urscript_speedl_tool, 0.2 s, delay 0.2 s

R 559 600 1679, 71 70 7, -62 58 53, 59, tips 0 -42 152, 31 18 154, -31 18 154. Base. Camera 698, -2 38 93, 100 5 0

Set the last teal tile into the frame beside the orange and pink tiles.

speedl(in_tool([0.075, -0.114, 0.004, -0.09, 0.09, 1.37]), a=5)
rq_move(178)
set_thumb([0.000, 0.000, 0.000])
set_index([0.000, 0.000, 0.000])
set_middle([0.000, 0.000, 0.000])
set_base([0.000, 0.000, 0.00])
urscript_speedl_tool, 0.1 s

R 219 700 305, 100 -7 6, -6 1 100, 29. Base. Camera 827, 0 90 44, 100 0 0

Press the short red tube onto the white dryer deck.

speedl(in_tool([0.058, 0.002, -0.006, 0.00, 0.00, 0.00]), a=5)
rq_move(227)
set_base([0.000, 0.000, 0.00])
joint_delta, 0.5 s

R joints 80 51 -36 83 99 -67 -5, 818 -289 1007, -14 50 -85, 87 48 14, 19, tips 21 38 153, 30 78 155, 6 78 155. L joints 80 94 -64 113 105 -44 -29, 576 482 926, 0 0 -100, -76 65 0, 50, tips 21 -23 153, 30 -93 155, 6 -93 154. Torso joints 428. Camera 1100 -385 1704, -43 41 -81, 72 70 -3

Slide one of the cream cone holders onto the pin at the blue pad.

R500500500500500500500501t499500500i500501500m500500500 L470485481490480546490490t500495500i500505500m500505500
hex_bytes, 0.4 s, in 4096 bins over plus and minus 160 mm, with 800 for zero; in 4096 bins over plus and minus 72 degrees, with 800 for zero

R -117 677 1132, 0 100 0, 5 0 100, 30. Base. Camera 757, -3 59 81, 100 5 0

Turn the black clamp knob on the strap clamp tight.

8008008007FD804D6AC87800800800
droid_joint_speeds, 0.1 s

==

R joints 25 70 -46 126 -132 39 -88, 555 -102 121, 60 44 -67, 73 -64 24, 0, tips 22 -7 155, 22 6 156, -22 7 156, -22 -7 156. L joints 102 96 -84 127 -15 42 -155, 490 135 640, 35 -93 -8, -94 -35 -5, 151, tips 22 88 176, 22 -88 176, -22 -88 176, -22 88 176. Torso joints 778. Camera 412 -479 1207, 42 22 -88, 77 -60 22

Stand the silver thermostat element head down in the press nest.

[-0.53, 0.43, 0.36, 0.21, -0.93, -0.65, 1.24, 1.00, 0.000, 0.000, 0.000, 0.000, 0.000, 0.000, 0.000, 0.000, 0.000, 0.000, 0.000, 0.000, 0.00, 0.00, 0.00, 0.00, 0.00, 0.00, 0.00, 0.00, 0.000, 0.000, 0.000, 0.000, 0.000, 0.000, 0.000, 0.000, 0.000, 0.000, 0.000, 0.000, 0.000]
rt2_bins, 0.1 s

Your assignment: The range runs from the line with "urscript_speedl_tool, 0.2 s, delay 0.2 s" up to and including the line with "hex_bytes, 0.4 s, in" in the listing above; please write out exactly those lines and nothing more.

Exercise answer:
urscript_speedl_tool, 0.2 s, delay 0.2 s

R 559 600 1679, 71 70 7, -62 58 53, 59, tips 0 -42 152, 31 18 154, -31 18 154. Base. Camera 698, -2 38 93, 100 5 0

Set the last teal tile into the frame beside the orange and pink tiles.

speedl(in_tool([0.075, -0.114, 0.004, -0.09, 0.09, 1.37]), a=5)
rq_move(178)
set_thumb([0.000, 0.000, 0.000])
set_index([0.000, 0.000, 0.000])
set_middle([0.000, 0.000, 0.000])
set_base([0.000, 0.000, 0.00])
urscript_speedl_tool, 0.1 s

R 219 700 305, 100 -7 6, -6 1 100, 29. Base. Camera 827, 0 90 44, 100 0 0

Press the short red tube onto the white dryer deck.

speedl(in_tool([0.058, 0.002, -0.006, 0.00, 0.00, 0.00]), a=5)
rq_move(227)
set_base([0.000, 0.000, 0.00])
joint_delta, 0.5 s

R joints 80 51 -36 83 99 -67 -5, 818 -289 1007, -14 50 -85, 87 48 14, 19, tips 21 38 153, 30 78 155, 6 78 155. L joints 80 94 -64 113 105 -44 -29, 576 482 926, 0 0 -100, -76 65 0, 50, tips 21 -23 153, 30 -93 155, 6 -93 154. Torso joints 428. Camera 1100 -385 1704, -43 41 -81, 72 70 -3

Slide one of the cream cone holders onto the pin at the blue pad.

R500500500500500500500501t499500500i500501500m500500500 L470485481490480546490490t500495500i500505500m500505500
hex_bytes, 0.4 s, in 4096 bins over plus and minus 160 mm, with 800 for zero; in 4096 bins over plus and minus 72 degrees, with 800 for zero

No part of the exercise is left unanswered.